Program akan dihentikan sampai disepakati tata kelola yang baik.
CB,
JAKARTA -- Pemerintah Indonesia memutuskan untuk memberhentikan
sementara perekrutan dan pengiriman mahasiswa Indonesia melalui program
kuliah-magang New Southbound Policy ke Taiwan. Pemberhentian sementara
itu sebagai imbas dari mencuatnya kasus dugaan eksploitasi mahasiswa
Indonesia di Taiwan.
“Ya, perekrutan dan pengiriman mahasiswa itu dihentikan sementara,”
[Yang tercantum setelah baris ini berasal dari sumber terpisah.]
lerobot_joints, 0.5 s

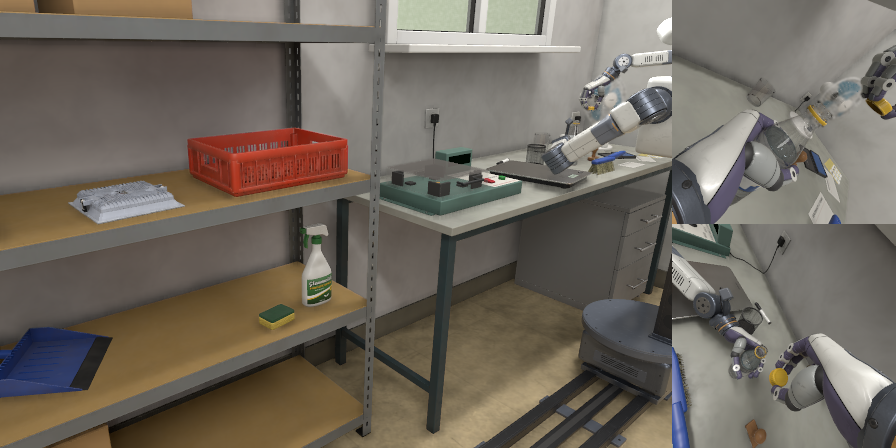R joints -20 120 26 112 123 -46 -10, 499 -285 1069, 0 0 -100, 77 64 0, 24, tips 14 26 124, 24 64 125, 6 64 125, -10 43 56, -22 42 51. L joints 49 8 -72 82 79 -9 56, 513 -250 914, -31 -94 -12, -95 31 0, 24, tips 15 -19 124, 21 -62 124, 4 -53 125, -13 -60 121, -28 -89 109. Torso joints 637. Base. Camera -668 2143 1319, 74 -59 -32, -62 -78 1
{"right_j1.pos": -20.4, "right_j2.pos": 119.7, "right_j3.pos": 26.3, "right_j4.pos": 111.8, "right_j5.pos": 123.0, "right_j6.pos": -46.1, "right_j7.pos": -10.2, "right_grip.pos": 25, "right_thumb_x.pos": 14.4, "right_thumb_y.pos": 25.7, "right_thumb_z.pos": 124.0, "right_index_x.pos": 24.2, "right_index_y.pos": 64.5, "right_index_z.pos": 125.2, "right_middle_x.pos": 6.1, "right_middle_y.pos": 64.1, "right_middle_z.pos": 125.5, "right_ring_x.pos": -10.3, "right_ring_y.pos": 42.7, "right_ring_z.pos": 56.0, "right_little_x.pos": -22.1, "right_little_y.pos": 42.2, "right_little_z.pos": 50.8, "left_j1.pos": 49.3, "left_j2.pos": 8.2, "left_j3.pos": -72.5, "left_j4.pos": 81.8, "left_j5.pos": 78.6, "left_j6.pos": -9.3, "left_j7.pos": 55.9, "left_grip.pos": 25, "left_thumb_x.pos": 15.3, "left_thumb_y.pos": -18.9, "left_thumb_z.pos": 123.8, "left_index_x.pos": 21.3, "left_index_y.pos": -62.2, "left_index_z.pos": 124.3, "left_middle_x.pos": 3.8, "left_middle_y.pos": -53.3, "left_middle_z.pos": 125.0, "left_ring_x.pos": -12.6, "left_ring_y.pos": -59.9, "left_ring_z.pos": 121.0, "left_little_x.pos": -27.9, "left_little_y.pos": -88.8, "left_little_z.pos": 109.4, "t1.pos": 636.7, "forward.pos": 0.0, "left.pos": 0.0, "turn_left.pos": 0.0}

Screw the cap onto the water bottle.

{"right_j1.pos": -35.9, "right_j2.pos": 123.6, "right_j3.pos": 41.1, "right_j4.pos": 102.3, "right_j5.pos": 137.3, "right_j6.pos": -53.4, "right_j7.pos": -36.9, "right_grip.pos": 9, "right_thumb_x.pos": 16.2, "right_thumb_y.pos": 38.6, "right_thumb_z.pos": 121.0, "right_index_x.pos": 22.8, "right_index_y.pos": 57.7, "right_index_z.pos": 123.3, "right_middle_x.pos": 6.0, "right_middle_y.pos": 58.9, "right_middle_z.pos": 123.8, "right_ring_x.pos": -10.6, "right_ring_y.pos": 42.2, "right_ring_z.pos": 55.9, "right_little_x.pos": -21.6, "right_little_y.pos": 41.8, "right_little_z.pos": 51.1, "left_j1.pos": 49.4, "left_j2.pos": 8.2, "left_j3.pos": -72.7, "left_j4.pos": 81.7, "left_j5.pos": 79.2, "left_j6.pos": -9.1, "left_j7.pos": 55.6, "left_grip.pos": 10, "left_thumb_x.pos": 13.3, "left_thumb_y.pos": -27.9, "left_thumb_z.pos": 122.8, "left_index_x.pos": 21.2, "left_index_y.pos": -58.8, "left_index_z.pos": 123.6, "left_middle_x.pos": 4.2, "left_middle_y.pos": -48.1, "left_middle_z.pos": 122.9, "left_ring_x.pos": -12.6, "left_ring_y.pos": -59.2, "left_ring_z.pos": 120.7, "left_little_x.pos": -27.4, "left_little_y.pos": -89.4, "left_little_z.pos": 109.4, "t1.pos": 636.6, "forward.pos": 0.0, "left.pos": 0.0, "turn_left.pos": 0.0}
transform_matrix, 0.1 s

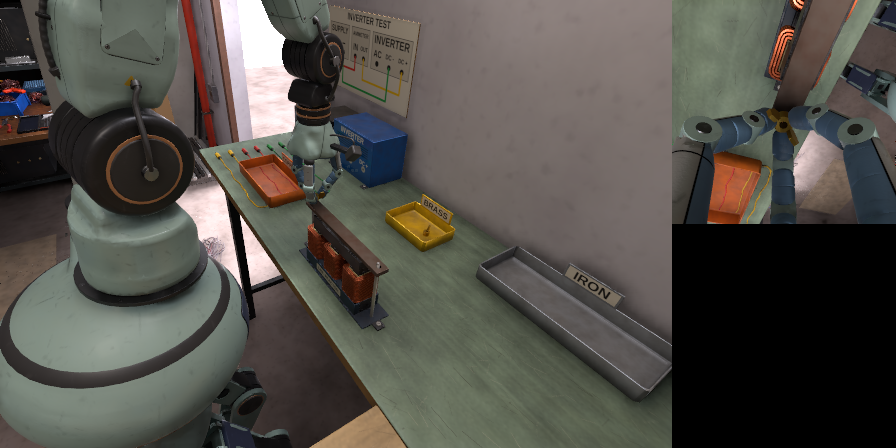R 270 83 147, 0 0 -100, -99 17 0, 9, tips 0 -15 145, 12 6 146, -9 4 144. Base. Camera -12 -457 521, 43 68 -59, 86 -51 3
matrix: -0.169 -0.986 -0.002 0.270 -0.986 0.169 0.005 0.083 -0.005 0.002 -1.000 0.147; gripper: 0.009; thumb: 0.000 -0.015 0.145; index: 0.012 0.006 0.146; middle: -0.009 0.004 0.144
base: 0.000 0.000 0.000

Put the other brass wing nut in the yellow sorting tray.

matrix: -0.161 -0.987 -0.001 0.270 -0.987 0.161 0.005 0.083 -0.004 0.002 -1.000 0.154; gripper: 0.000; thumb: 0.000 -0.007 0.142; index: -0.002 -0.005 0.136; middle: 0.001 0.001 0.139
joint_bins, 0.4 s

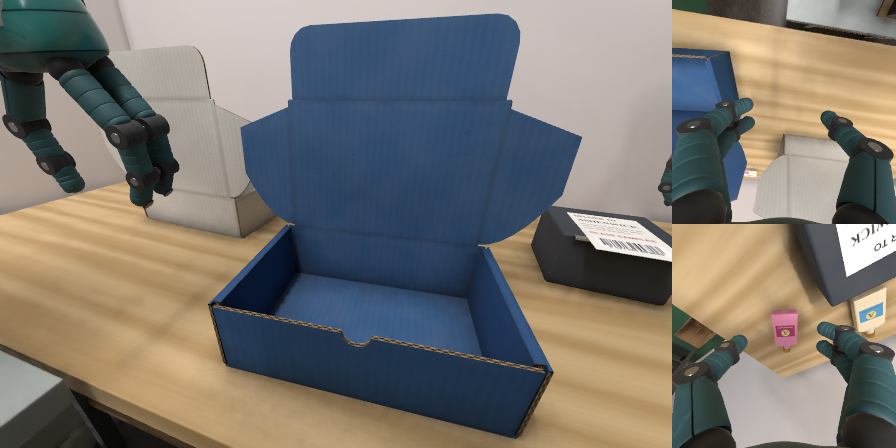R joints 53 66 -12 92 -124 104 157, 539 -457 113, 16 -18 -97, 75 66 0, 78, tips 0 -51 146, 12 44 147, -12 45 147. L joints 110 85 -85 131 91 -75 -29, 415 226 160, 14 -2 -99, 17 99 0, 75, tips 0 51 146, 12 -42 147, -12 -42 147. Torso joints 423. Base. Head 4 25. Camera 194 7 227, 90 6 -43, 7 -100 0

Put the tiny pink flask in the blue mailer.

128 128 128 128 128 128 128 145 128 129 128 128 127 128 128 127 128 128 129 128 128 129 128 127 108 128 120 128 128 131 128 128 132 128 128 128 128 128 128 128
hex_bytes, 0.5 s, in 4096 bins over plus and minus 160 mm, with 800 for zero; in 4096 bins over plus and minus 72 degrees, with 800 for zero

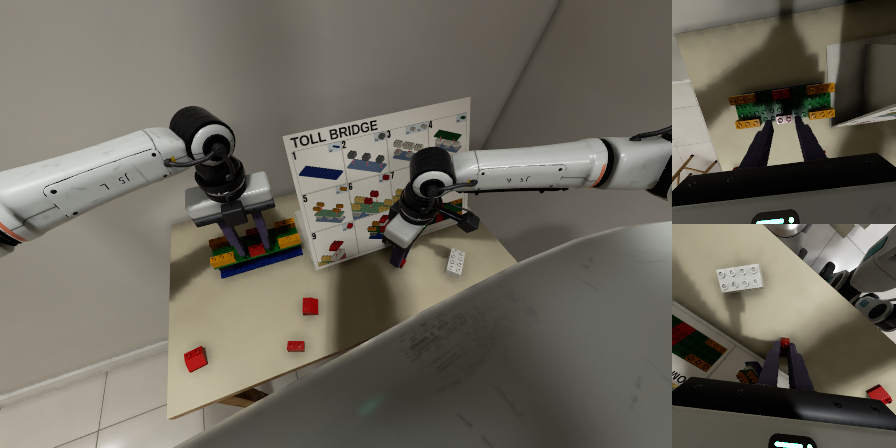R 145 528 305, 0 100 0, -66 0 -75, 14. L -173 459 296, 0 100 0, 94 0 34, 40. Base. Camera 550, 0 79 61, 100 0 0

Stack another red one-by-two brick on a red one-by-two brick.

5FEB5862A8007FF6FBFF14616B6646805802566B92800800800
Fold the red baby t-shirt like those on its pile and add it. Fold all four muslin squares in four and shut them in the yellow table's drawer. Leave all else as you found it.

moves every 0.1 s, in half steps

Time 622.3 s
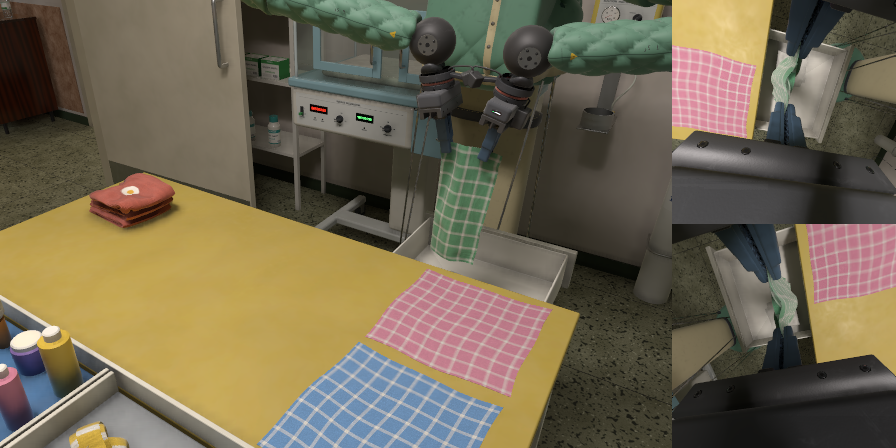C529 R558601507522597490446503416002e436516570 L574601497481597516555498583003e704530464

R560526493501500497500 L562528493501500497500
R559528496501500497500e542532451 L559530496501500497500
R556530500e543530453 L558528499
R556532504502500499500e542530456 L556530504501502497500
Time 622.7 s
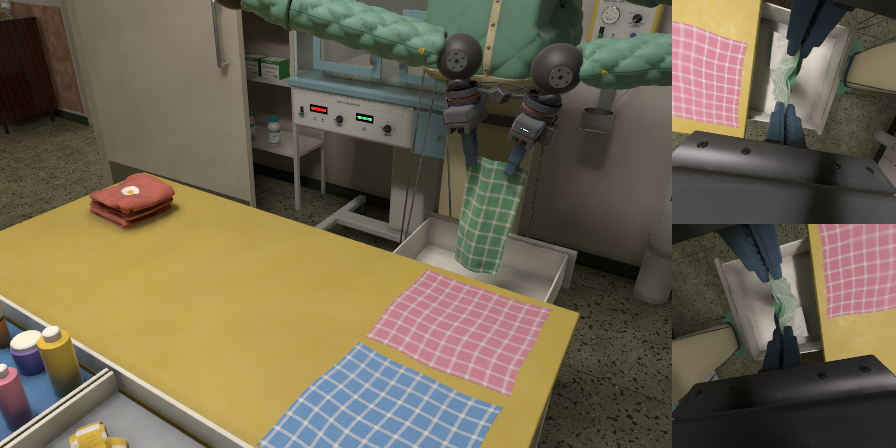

kata Direktur Jenderal Pembelajaran dan Kemahasiswaan Kemenristekdikti,
Ismunandar saat dihubungi
Republika.co.id, Kamis (3/1).
Dia
mengatakan, perekrutan kuliah-magang New Southbound Policy itu akan
kembali dilanjutkan hingga disepakati tata kelola yang lebih baik.
Sehingga kasus serupa tidak akan terjadi kembali.
Sementara
itu, Kementerian Luar Negeri (Kemenlu) menyatakan saat ini ada sekitar
1.000 mahasiswa yang ikut dalam skema kuliah-magang di delapan
universitas yang masuk ke Taiwan pada periode 2017-2018. Dan 300
mahasiswa di antaranya diduga telah dieksploitasi dan kerja paksa di
pabrik setempat.
“Kantor Dagang dan Ekonomi Indonesia
(KDEI) Taipei telah meminta otoritas setempat untuk mengambil langkah,
sesuai aturan setempat, yang diperlukan guna melindungi kepentingan
serta keselamatan mahasiswa peserta skema kuliah-magang,” kata Direktur
Perlindungan WNI Kemenlu, Lalu Muhammad Iqbal.
Diketahui,
masalah ini bermula dari tawaran skema perekrutan mahasiswa melalui
program New Soutbound Policy, yaitu kebijakan pemerintah Taiwan untuk
kerja sama dan pertukaran pelajar dengan negara Asia Tenggara termasuk
Indonesia. Mahasiswa tersebut diduga dijebak oleh oknum pelaksana dengan
iming-iming akan mendapatkan beasiswa kuliah di Taiwan.
Dari
laporan yang diterima oleh Kemenristekdikti, para mahasiswa yang diduga
dijebak tersebut mayoritas perempuan. Mereka diduga mendapat perlakuan
yang tidak menyenangkan seperti dipaksa bekerja selama 10 jam dalam satu
hari dengan bayaran yang murah.
Beberapa perguruan tinggi
yang bekerja sama dengan penyalur tenaga kerja diduga mengirimkan
mahasiswanya untuk menjadi tenaga kerja murah dipabrik-pabrik tersebut.
Salah
satu perguruan tinggi misalnya mempekerjakan mahasiswa asal Indonesia
di sebuah pabrik contact lens. Di sana mahasiswanya dipaksa berdiri
selama 10 jam untuk mengemas 30 ribu contact lens setiap harinya.
Sementara perkuliahan dijalani mahasiswa tersebut selama 2 hari dalam
satu pekan, sisanya mereka harus bekerja di pabrik.